J’entends mon mari qui dit :
  - Noooon! Tu ne vas pas prendre cela!
  - Si, si! J’ai envie d’essayer. Zut alors ! Ce n’est pas demain la veille que je reviendrai par ici et, sous le regard réprobateur de Robert, nous commandons une assiette d’oignons frits.
Résultat: bof. Surfait. Même une mouche entendrait les yeux de mon mari dire "Bien fait!".

Tout le reste fut bon. Encore une fois, un plat à ne pas prendre chaque jour, mais être en Amérique et ne jamais manger ce qui leur est typique, non, je ne pouvais pas leur faire cela. Ni me faire cela. Rires!

    Un petit mot sur le personnel: gentil comme partout. C’est une des qualités ici, la gentillesse des gens. Leur ouverture à la discussion, à l’échange. J’adore. Vous leur demandez tout ce que vous voulez, vous craignez d’être indiscrets… Eh bien pas du tout, on vous répond très simplement.

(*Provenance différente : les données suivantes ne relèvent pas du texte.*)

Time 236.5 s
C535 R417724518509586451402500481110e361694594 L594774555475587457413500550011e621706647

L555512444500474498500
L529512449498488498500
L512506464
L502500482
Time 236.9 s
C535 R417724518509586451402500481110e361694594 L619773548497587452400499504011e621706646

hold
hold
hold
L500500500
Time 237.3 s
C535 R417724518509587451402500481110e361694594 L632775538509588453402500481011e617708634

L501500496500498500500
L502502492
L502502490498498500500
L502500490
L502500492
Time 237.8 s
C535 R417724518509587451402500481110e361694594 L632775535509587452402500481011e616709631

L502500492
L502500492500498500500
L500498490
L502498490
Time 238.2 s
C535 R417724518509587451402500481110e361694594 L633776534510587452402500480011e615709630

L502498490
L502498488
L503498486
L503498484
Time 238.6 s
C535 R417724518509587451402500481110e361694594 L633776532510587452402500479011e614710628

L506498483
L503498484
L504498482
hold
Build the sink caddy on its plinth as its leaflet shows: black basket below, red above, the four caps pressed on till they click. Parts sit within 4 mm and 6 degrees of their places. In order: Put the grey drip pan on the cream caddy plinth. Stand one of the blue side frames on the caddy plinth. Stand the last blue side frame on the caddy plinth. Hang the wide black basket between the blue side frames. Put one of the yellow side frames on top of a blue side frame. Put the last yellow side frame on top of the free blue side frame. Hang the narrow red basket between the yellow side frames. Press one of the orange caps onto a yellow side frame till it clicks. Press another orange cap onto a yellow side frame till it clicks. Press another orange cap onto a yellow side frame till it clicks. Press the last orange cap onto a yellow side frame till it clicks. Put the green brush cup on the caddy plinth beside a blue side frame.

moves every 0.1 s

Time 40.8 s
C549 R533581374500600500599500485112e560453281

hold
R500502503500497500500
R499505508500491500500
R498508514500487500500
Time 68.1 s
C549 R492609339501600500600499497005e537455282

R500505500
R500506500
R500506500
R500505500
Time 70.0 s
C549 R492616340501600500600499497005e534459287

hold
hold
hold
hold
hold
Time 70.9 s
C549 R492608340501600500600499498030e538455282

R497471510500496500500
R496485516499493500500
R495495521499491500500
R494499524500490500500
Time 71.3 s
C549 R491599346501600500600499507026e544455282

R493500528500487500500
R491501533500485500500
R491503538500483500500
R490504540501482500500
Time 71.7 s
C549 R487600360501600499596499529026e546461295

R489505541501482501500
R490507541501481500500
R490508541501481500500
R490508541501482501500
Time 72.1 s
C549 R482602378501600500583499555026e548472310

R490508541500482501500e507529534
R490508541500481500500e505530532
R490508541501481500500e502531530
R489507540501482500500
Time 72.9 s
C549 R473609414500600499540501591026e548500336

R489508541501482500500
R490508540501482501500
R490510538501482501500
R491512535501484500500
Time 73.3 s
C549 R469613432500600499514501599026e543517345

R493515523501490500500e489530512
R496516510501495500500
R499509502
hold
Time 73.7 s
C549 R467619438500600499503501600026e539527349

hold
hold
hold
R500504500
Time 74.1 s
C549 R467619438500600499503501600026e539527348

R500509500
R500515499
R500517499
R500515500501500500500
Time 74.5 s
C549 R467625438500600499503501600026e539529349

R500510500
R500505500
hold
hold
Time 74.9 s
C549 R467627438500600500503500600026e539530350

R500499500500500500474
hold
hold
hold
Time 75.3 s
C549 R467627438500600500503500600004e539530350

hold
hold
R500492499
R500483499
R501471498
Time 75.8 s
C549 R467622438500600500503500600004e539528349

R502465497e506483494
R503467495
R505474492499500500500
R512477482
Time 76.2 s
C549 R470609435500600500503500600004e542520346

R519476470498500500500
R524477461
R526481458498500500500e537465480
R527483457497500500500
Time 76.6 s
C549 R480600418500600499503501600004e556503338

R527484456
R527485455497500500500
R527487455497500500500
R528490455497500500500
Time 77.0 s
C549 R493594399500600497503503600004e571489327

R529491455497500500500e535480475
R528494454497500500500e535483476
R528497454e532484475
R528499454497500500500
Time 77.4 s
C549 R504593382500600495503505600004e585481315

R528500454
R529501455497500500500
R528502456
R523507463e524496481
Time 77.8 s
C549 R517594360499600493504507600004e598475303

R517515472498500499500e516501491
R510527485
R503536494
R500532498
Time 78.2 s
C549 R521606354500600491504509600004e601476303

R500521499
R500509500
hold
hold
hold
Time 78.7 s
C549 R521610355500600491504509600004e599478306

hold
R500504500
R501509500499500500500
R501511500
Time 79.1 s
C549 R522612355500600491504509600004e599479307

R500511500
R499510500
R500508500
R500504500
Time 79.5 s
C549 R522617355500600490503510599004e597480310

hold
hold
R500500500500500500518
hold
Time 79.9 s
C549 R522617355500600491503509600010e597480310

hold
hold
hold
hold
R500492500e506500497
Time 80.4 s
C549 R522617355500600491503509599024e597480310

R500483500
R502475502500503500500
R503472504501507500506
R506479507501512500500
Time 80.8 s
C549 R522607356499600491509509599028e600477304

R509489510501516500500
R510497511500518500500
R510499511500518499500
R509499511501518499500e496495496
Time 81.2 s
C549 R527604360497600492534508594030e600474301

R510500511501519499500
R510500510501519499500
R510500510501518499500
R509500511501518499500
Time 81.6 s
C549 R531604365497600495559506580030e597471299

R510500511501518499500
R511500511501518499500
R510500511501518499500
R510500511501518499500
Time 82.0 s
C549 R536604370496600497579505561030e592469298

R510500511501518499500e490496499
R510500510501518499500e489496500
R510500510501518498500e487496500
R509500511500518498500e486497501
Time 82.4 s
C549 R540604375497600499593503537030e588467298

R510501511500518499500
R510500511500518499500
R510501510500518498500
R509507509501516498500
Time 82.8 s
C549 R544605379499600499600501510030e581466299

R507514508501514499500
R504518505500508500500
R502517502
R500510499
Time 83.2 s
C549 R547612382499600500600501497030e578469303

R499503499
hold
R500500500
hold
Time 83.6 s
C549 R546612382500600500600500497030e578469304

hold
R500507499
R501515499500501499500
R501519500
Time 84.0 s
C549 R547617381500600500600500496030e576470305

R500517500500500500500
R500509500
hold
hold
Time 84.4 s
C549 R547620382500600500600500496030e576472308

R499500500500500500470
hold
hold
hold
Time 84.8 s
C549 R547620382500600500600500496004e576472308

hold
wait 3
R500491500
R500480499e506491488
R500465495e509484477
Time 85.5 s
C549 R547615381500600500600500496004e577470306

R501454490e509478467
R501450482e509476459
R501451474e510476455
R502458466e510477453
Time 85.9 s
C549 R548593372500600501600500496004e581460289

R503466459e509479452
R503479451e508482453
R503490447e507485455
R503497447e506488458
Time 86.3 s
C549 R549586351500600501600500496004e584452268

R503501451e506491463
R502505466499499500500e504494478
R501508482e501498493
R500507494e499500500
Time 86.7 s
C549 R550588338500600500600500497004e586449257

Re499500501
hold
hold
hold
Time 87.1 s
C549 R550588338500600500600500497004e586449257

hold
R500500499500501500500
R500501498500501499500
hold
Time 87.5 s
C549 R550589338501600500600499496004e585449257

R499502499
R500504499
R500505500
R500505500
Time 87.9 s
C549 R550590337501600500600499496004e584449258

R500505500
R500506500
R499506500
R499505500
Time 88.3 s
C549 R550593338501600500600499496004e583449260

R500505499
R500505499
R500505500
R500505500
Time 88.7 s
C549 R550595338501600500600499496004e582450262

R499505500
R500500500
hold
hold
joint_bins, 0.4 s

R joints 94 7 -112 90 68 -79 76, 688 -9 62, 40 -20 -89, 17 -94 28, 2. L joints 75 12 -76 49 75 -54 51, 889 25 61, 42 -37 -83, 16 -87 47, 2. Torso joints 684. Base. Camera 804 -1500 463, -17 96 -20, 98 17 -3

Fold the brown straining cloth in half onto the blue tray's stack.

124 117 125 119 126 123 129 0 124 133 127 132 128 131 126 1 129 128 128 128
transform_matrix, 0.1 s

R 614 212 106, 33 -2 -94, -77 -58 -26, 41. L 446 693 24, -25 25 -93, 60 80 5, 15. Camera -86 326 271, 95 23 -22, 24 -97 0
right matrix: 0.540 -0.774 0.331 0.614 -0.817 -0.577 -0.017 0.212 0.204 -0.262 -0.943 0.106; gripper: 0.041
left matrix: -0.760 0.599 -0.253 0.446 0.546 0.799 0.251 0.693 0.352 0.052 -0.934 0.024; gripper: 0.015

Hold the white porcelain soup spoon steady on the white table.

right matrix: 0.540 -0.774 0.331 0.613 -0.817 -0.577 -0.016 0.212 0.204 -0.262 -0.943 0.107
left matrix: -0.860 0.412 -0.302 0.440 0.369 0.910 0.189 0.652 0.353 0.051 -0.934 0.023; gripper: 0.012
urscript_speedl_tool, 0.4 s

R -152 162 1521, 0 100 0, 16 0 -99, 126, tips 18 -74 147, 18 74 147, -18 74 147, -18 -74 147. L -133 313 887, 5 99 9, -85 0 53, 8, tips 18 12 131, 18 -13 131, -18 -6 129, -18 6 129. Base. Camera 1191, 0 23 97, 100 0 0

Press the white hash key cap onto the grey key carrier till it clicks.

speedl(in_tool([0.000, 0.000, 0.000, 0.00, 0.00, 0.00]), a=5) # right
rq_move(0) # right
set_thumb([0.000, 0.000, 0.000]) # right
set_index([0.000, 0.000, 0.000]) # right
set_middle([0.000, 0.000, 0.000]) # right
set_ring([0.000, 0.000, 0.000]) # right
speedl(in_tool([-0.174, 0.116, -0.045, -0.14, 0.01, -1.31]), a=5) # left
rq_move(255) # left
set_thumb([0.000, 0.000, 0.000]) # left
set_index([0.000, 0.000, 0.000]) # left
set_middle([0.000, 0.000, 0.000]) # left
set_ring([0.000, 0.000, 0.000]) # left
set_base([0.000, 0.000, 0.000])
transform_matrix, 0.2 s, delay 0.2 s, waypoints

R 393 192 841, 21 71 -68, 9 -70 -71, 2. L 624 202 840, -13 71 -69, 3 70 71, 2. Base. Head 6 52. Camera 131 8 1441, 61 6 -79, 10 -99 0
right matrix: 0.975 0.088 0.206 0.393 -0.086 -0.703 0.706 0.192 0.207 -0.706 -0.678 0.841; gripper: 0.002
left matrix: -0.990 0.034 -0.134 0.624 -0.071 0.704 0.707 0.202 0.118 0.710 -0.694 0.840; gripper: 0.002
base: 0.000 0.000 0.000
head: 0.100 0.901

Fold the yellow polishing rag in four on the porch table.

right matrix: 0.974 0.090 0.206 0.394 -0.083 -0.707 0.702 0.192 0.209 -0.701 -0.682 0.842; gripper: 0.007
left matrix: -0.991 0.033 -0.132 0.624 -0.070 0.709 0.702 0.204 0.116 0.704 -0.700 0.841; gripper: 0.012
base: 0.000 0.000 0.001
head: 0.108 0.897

Il n’est pas de sujet tabou.
Elle est là, la liberté américaine.

C’est elle aussi qui accepte toutes les idées, du «pour-l'IVG» au «contre-IVG», du «pour-le-port-d'arme» au «contre-le-port-d'arme». L’avis de chacun, ici, n’est pas un problème et l’Europe se laisse encore trop manipuler par le sensationnalisme des reportages télé qui satanisent certaines attitudes, certains mouvements.
Quand je dis à mon fils et à ma belle-fille :
  - Vous avez bien vu ces groupuscules nazis.
Ils me répondent:
  - Ici, ce n’est pas un problème. C’est une minorité et si on monte tout un dossier sur une minorité, c’est uniquement dans le but de créer un reportage-choc. Ne t’inquiète pas, ces mouvements sont parfaitement connus et contrôlés.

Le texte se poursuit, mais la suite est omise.